Он уставился глазами в землю и пощипывал одной рукой бородку.
– Кончать надо… * это так. И сам я вижу. Только кончим ли? Кабы вы настоящий «господин» были – это точно… Вот как березниковская барыня, например…
– Какая еще березниковская барыня?
– Порфирьева, Марья Петровна. Сестрица вам будет… чтой-то уж и забыли! А оне вечо́р гонца в Чемезово присылали, просили весточку им дать, как приедете.
– Машенька Величкина! кузина! Боже! да ведь и в самом деле она здесь!
Целый рой воспоминаний пронесся передо мной при этом имени. Я знал Машеньку еще шестнадцатилетнею девушкой, да и самому мне было в то время не более двадцати шести, двадцати семи лет. В то время я с особенным удовольствием езжал в Березники (владелец их приходился мне двоюродным дядей), верстах в двенадцати от Чемезова, в Березники, где была прекрасная барская усадьба, в которой царствовало безграничное гостеприимство. Но, кажется, меня всего больше влекла туда Машенька. Ее нельзя было назвать красивою, но она была удивительно миловидная девушка-ребенок. Именно ребенок. Маленькая, худенькая, почти прозрачная, точно бисквитная куколка. «Совсем-совсем куколка», говорили тогда об ней. В глазах у нее постоянно светилось какое-то горе, которое всего точнее можно назвать горем ни об чем; тонкие бровки были всегда сдвинуты; востренький подбородок, при малейшем недоумении, нервно вздрагивал; розовые губы, в минуты умиления, складывались сердечком. «Миленькая! миленькая!» – как-то естественно думалось при взгляде на нее.

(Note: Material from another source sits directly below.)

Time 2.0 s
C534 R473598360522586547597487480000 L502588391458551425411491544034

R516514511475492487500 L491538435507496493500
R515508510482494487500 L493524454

Повторяю: я с особенным удовольствием посещал Березники и еще с бо́льшим удовольствием бродил с Машей по аллеям парка. Я помню, я говорил ей, что истина вечна, красота вечна, дух вечен, добро вечно. Что все остальное пройдет, как дурной сон, а эти четыре фактора человеческого существования навсегда пребудут незыблемыми и неприкосновенными. Что люди – братья, что они должны любить друг друга, что счастье есть удел всех. И что, за всем тем, нельзя обойтись без страданья, потому что страданье очищает человека. Я помню, как она с недоумением вслушивалась в мои слова, как глаза ее начинали светиться сугубым горем «ни об чем» и как она вдруг, в самом патетическом месте, пугливо прерывала меня.
– Голубчик! – говорила она мне. – Я знаю, ты будешь смеяться надо мной, но что же мне делать: мысль о вечности пугает меня!